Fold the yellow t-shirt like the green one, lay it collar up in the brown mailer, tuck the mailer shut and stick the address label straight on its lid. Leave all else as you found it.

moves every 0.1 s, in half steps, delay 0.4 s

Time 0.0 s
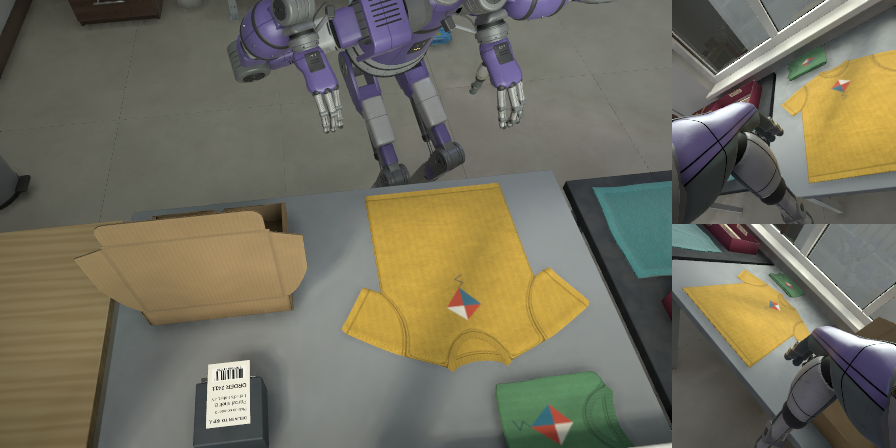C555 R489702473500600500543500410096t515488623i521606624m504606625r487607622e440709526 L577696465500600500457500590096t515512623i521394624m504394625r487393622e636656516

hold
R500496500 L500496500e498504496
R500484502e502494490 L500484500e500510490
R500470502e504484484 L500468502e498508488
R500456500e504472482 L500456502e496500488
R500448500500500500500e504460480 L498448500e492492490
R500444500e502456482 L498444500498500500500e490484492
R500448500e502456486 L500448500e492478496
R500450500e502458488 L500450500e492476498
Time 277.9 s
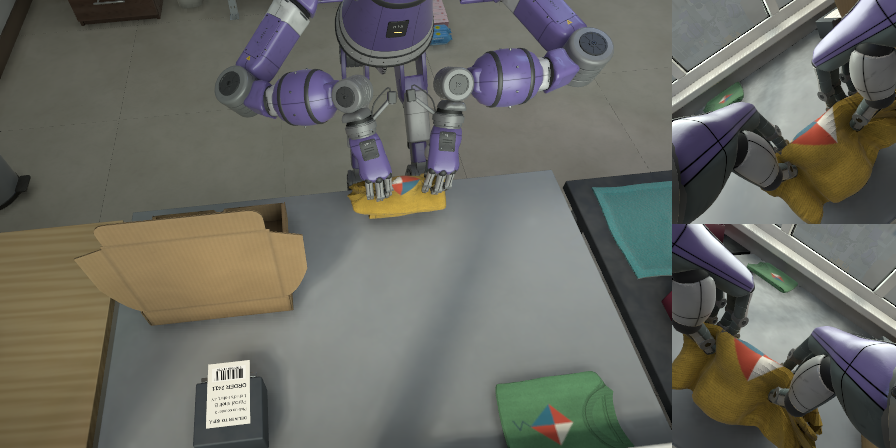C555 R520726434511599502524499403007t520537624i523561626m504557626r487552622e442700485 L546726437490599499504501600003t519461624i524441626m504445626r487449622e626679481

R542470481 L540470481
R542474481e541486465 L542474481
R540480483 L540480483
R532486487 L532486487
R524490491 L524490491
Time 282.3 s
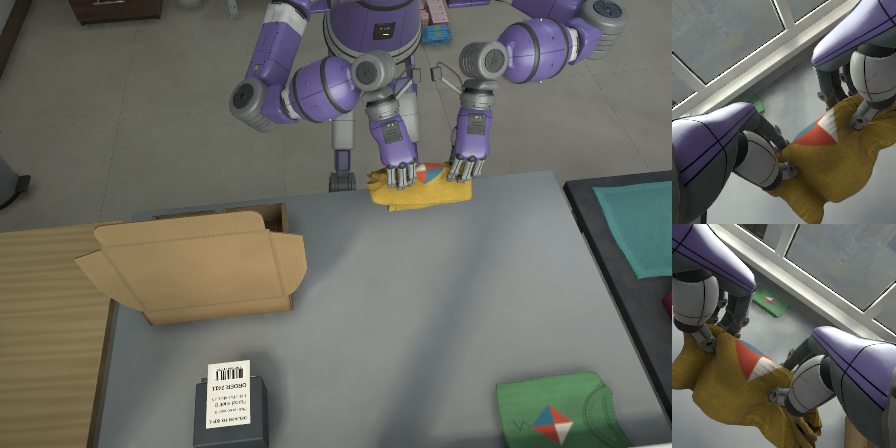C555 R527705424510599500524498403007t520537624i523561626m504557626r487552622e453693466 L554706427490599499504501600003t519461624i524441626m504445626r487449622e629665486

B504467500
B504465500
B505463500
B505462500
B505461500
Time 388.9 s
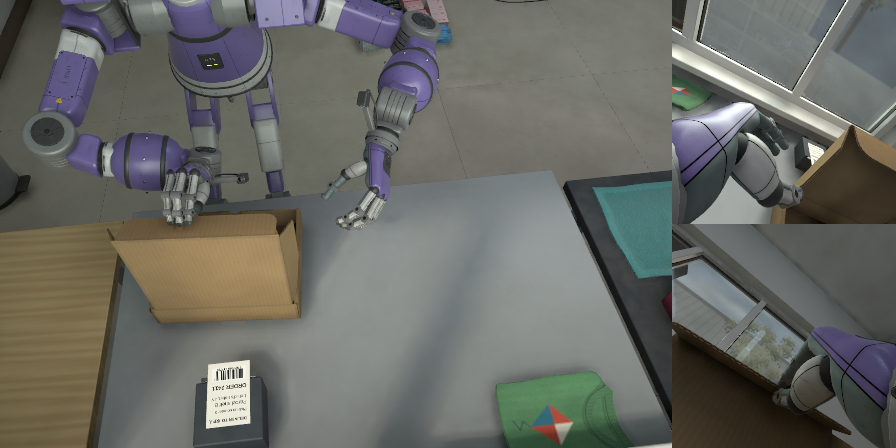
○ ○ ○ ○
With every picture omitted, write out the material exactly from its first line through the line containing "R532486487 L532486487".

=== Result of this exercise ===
Fold the yellow t-shirt like the green one, lay it collar up in the brown mailer, tuck the mailer shut and stick the address label straight on its lid. Leave all else as you found it.

moves every 0.1 s, in half steps, delay 0.4 s

Time 0.0 s
C555 R489702473500600500543500410096t515488623i521606624m504606625r487607622e440709526 L577696465500600500457500590096t515512623i521394624m504394625r487393622e636656516

hold
R500496500 L500496500e498504496
R500484502e502494490 L500484500e500510490
R500470502e504484484 L500468502e498508488
R500456500e504472482 L500456502e496500488
R500448500500500500500e504460480 L498448500e492492490
R500444500e502456482 L498444500498500500500e490484492
R500448500e502456486 L500448500e492478496
R500450500e502458488 L500450500e492476498
Time 277.9 s
C555 R520726434511599502524499403007t520537624i523561626m504557626r487552622e442700485 L546726437490599499504501600003t519461624i524441626m504445626r487449622e626679481

R542470481 L540470481
R542474481e541486465 L542474481
R540480483 L540480483
R532486487 L532486487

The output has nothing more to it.